Für die Wirtschaft der Ukraine hatte der russische Angriffskrieg im vergangenen Jahr geradezu verheerende Folgen. Wie die Statistikbehörde am Donnerstag in Kiew bekanntgab, stürzte das Bruttoinlandsprodukt (BIP) um 29,1 Prozent ab. Damit ist der Wirtschaftsleistung des zweitgrößten europäischen Landes (nach Russland) nahezu ein Drittel weggebrochen. Der Einmarsch russischer Streitkräfte sorgte nicht nur für den Tod Zehntausender Menschen und die Vertreibung von Millionen Ukrainern, sondern auch für riesige Schäden in Industrie, Energie-Infrastruktur und Landwirtschaft.
Die Ukraine hat jetzt nur noch einen stark eingeschränkten Zugang zu ihren Häfen am Schwarzen Meer. Diese wiederum sind jedoch extrem wichtig für die Ausfuhr von Getreide und Metallen, die als wichtige Stütze der exportorientierten Wirtschaft des postsowjetischen Landes gelten.
Nach ihrem tiefen Fall könnte die Wirtschaft 2023 nach Einschätzung der Regierung in Kiew um ein Prozent wachsen. Wie es dazu heißt, verbessere sich die Situation in den Bereichen Verkehr, Einzelhandel und Bau.

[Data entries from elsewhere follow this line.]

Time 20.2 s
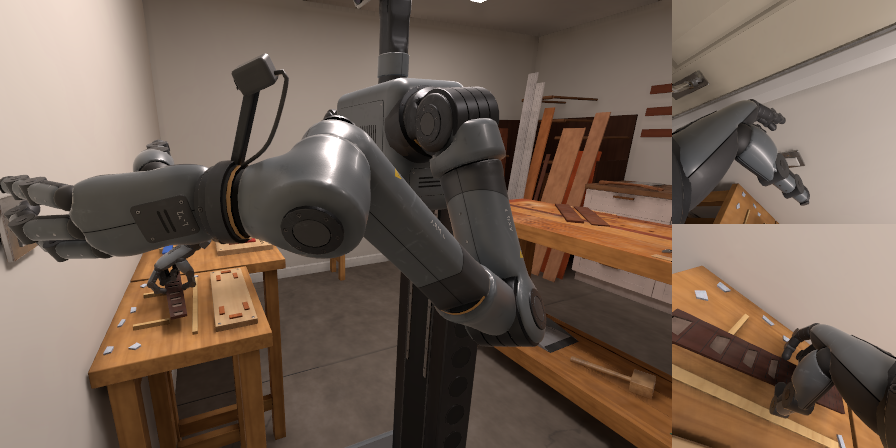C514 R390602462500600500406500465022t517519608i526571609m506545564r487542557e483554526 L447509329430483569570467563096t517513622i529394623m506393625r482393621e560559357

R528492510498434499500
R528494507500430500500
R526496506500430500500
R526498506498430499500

Die Volkswirte des Wiener Instituts für Internationale Wirtschaftsvergleiche (WIIW) sind mit ihrer Prognose etwas optimistischer. Sie rechnen für heuer mit einem BIP-Wachstum von drei Prozent, geben dabei aber zu bedenken, dass der Krieg weiterhin der größte Unsicherheitsfaktor ist. Für die Folgejahre 2024 und 2025 prognostizieren die WIIW-Konjunkturexperten ein BIP-Plus von je acht Prozent.
Deutlich weniger Getreide und Stahl
Bisher musste die Ukraine dem Krieg jedenfalls auch einen hohen wirtschaftlichen Tribut zollen. So hatte das Wirtschaftsministerium in Kiew kürzlich mitgeteilt, dass der Export 2022 gegenüber dem Jahr davor um 35 Prozent und das Volumen dabei um 38,4 Prozent zurückgegangen seien.
Die ukrainische Getreideernte schrumpfte aufgrund der Invasion Russlands auf 53 Millionen Tonnen (nach einem Rekord von 86 Millionen Tonnen im Jahr 2021). Der Krieg hat aber auch den Metall- und Stahlsektor als weiteren Schlüsselzweig der ukrainischen Wirtschaft schwer in Mitleidenschaft gezogen. Die Stahlerzeugung brach drastisch - um fast 71 Prozent - ein, da die russische Armee mehrere große Produktionsstandorte entweder zerstörte oder besetzte.
Dem nicht genug leiden Bevölkerung und Wirtschaft ebenfalls kriegsbedingt unter einer massiven Teuerung. Das WIIW schätzt, dass sich die Inflationsrate 2022 auf 20,2 Prozent belief. Für heuer rechnet das Institut mit einem leichten Rückgang der Rate auf 16 Prozent. (kle/ag.)